Tento me lembrar da injeção que me deram antes de a simulação de ataque começar, logo antes da etapa final da iniciação de Tris. Max fez isso, inseriu a agulha na lateral do meu pescoço como eu tinha feito dezenas de vezes. Quando ele o fez, o frasco de vidro refletia a luz, e era laranja, assim como aquele que Nita está segurando.
— As cores combinam — eu digo. — E então?
Nita transporta o frasco para o microscópio. Reggie pega uma lâmina de uma bandeja de perto do computador e, utilizando um conta-gotas, coloca duas gotas do líquido cor de laranja no seu centro, em seguida, veda o líquido no lugar com uma segunda lâmina. Quando ele a coloca no microscópio, os dedos são cuidadosos e firmes, são os movimentos de alguém que realizou a mesma ação centenas de vezes.
Reggie toca a tela do computador algumas vezes, abrindo um programa chamado “MicroScan”.
— Esta informação é gratuita e está disponível para qualquer pessoa que saiba como usar o equipamento e tenha a senha do sistema, que o simpatizante GP graciosamente me deu — diz Nita. — Portanto, em outras palavras, nem tudo é de difícil acesso, mas ninguém pensaria em examiná-lo bem de perto. E GDs não têm senhas do sistema, portanto, não é como se soubessem sobre isso. Este armazém é para experiências antigas – falhas, desenvolvimentos desatualizados, ou coisas inúteis.
Ela olha através do microscópio, usando um botão na lateral para focar a lente.
— Vá em frente — diz ela.
Reggie pressiona um botão no computador, e parágrafos de texto aparecem sob a inscrição “MicroScan”, na parte superior da tela. Ele aponta para um parágrafo no meio da página, e eu leio.
— “Soro de simulação v4.2. Coordenada um grande número de alvos.
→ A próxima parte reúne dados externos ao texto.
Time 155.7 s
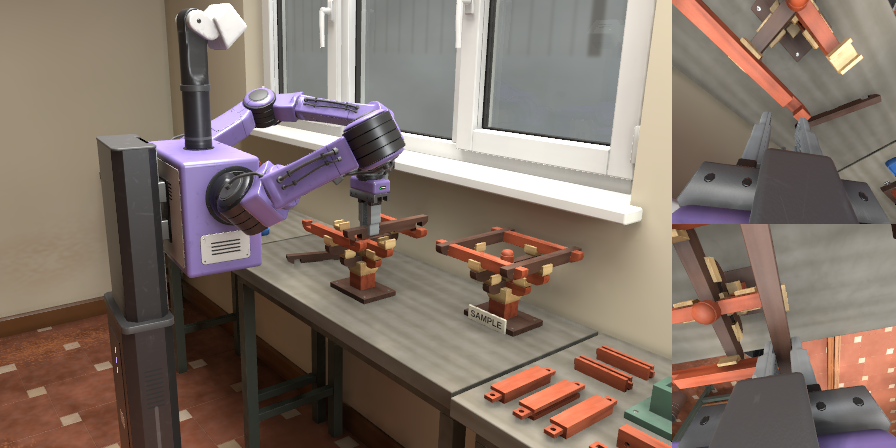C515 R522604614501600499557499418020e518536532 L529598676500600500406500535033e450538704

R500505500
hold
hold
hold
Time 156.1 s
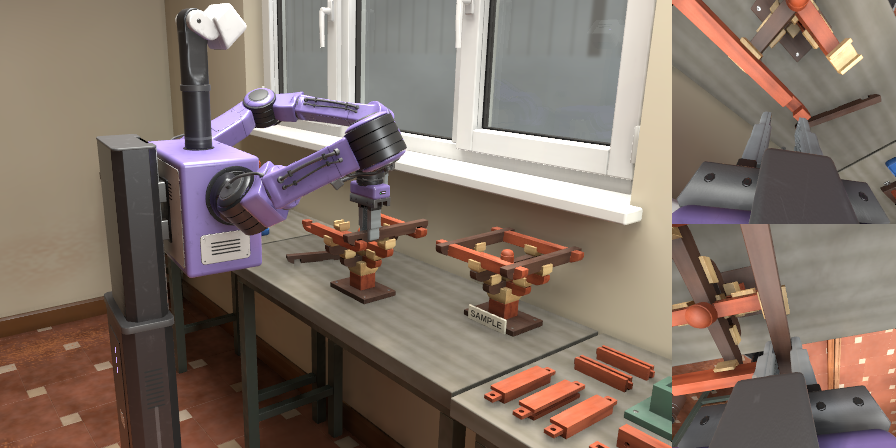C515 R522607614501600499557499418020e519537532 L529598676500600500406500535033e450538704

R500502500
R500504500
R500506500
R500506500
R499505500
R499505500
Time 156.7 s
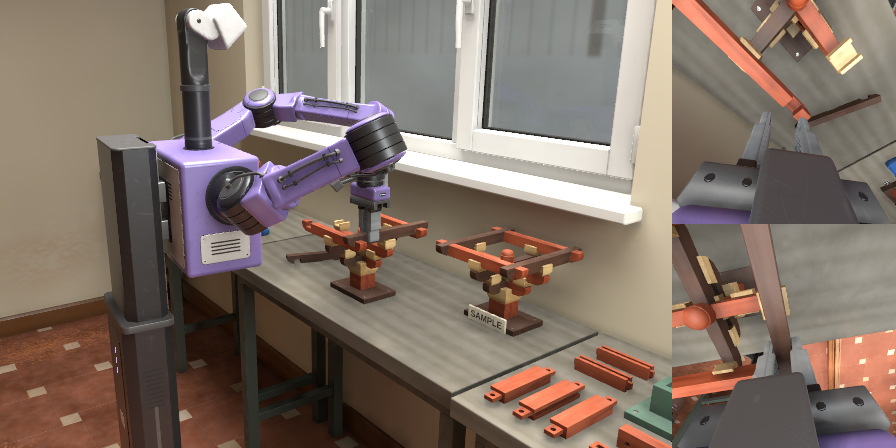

Transmite sinais a longas distâncias. Alucinógeno da fórmula original não incluída – realidade simulada é predeterminada pelo programa mestre”.
É isso.
Esse é o soro de simulação de ataque.
— Agora, por que o Centro tem isto a menos que o tenham desenvolvido? — Nita fala. — Eles foram aqueles que colocam os soros nos experimentos, mas geralmente deixam só os soros originais, deixam os residentes da cidade desenvolvê-lo. Se Jeanine foi quem desenvolveu, eles não teriam roubado dela. Se está aqui, é porque eles fizeram.
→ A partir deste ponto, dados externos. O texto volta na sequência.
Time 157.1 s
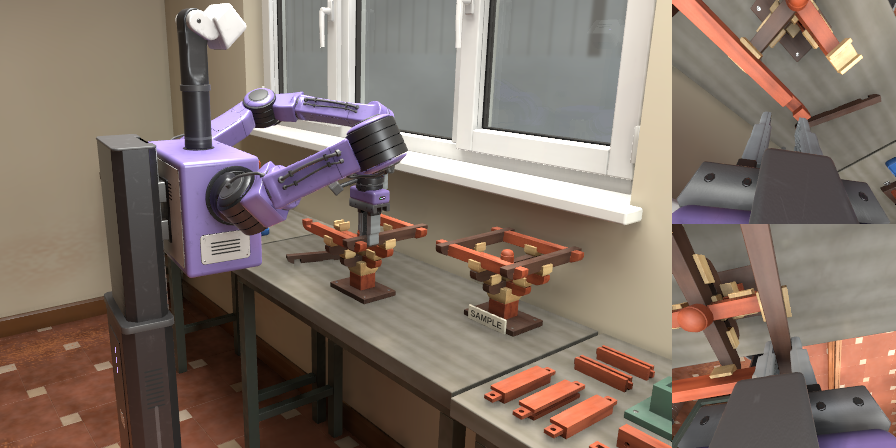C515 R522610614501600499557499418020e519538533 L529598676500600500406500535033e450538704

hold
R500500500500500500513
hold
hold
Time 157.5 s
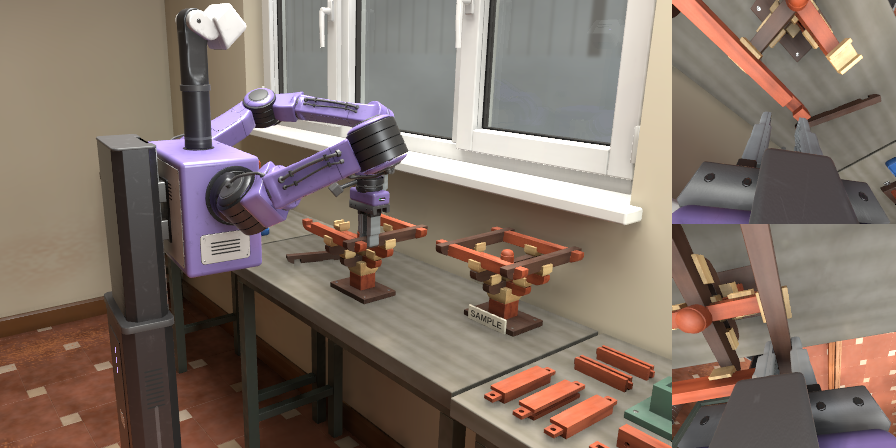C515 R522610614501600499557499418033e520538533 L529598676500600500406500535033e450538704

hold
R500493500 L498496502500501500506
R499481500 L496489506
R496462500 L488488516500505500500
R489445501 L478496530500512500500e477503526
Fico olhando para a lâmina no microscópio iluminado, a gota laranja próxima à lente, e solto a respiração entrecortada.
Tris pergunta, ofegante:
— Por quê?
— A Abnegação estava prestes a revelar a verdade a todos dentro da cidade. E você viu o que aconteceu agora que a cidade sabe a verdade: Evelyn é efetivamente uma ditadora, os sem facção estão esmagando os membros das facções, e tenho certeza de que as facções se levantarão contra eles, mais cedo ou mais tarde. Muitas pessoas vão morrer. Dizer a verdade põe a segurança do experimento em risco, não há dúvida. Então há alguns meses atrás, quando a Abnegação estava prestes a causar destruição e instabilidade ao revelar o vídeo de Edith Prior para sua cidade, o Centro provavelmente pensou, melhor que a Abnegação sofra uma grande perda – mesmo à custa de vários Divergentes – do que toda a cidade sofrer uma grande perda. Melhor acabar com a vida da Abnegação do que arriscar o experimento. Então eles estenderam a mão para alguém que sabiam que iria concordar com eles. Jeanine Matthews.
Suas palavras me cercam e enterram-se dentro de mim.
Coloco as mãos na mesa do laboratório, deixando as palmas esfriarem, e olhar para o meu reflexo distorcido no metal escovado. Posso ter odiado meu pai por parte da minha vida, mas nunca odiei sua facção.
A tranquilidade da Abnegação, a sua rotina, sempre pareceram boas para mim. E agora a maior parte dessas pessoas amáveis e altruístas morreu. Assassinadas pelas mãos da Audácia a pedido de Jeanine, com o poder do Centro a apoiá-la.
A mãe e o pai de Tris estavam entre eles.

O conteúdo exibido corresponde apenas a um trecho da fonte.